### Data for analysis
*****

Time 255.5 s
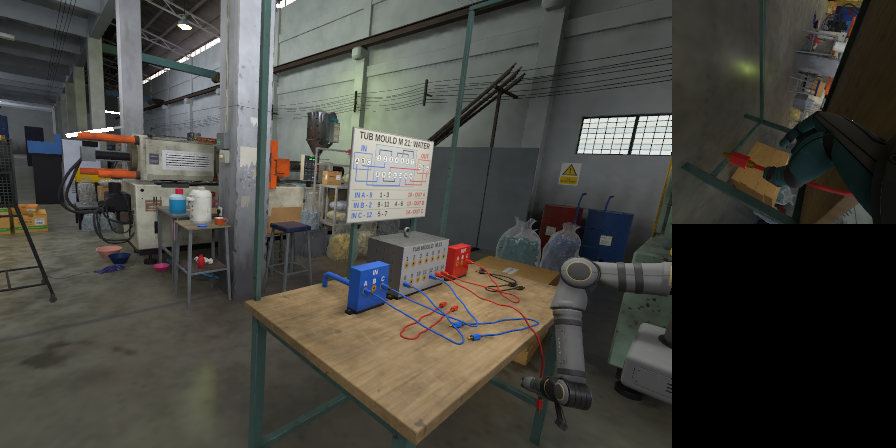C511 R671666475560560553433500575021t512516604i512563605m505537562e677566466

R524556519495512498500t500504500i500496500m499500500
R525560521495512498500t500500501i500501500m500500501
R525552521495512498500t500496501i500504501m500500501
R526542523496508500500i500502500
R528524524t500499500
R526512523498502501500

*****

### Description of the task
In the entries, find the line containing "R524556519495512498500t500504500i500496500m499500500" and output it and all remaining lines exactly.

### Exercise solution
R524556519495512498500t500504500i500496500m499500500
R525560521495512498500t500500501i500501500m500500501
R525552521495512498500t500496501i500504501m500500501
R526542523496508500500i500502500
R528524524t500499500
R526512523498502501500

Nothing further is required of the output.